「検地」(けんち)とは、戦国時代の領主が領地の実情を把握するために行った調査のこと。「織田信長」など多くの戦国大名が検地を行っていますが、特に「豊臣秀吉」が全国規模で行った検地を「太閤検地」(たいこうけんち)、または行われた元号から「天正の石直し」(てんしょうのこくなおし)と呼びます。ちなみに「太閤」とは、「関白」(かんぱく:成人天皇の補佐をする役職)を子に譲ったのちの尊称。1582年(天正10年)に始まった太閤検地は、豊臣秀吉が没する1598年(慶長3年)まで162回にわたって実施されました。太閤検地では、測量の基準と年貢の換算方法が全国で統一されたことに加え、土地の所有者と年貢を納める責任者が豊臣秀吉の指示で決められました。これは、豊臣秀吉が全国の土地の支配者になったということを意味していたのです。
太閤検地以前の大名が実施した検地は、土地の管理者である家臣や寺社・村などに農耕地の面積・年貢の量を調べさせ、耕作者の氏名とともに報告させるというスタイルでした。
こうした自己申告による検地を「指出検地」(さしだしけんち)と言います。このとき、報告者は少しでも年貢を少なくするため、実際よりも面積を過少申告することは日常茶飯事でした。

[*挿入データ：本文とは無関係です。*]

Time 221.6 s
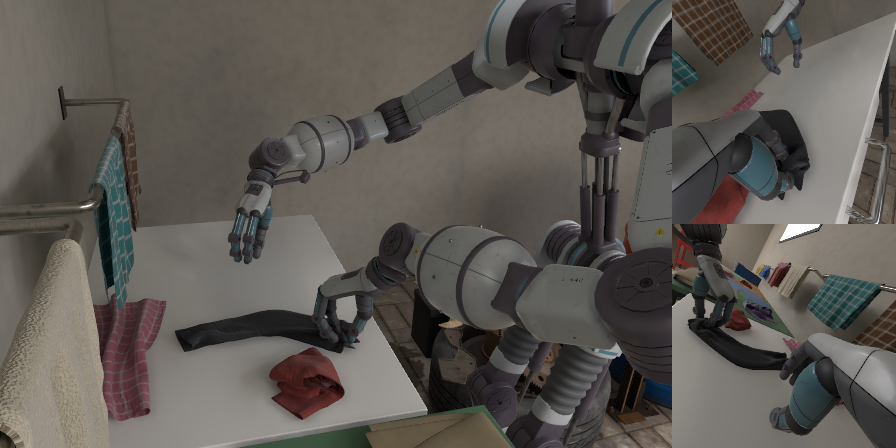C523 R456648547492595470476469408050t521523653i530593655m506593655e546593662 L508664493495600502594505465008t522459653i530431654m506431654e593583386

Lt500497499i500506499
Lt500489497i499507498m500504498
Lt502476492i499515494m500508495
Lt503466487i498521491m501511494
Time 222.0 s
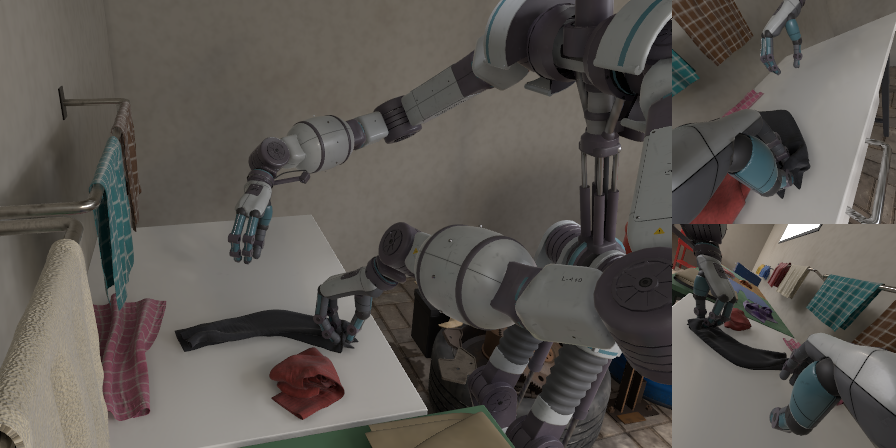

太閤検地では、役人が「検地竿」(けんちざお)と呼ばれる用具を使って正確な数値を実測。これを「竿入検地」(さおいりけんち)と言います。
ところで従来も検地竿は使われていましたが、地方によって長さの単位はバラバラでした。そこで豊臣秀吉は検地竿を統一。1間(けん)を約191cmと決め、1間四方を1歩(ぶ)、20歩を1畝(び)、10畝を1反(たん)、10反を1町(ちょう)と呼び、これに基づいて田畑や屋敷の面積が定められました。
1594年(文禄3年)に、太閤検地が行われた島津家(しまづけ)で用いられた検地竿が何本も現存していますが、どれもほとんど誤差がなく、当時の基準が極めて厳密であったことを示しています。
測量された田畑は上・中・下・下々(げげ)などの等級に分けられ、等級ごとに米の予定収穫量が決められました。これを「石盛」(こくもり)と言います。
また太閤検地では収穫量を量る枡(ます)も京枡(きょうます)に統一され、これを基準にして石(こく)・斗(と)・升(しょう)・勺(しゃく)・才(さい)などの容積単位が決められました。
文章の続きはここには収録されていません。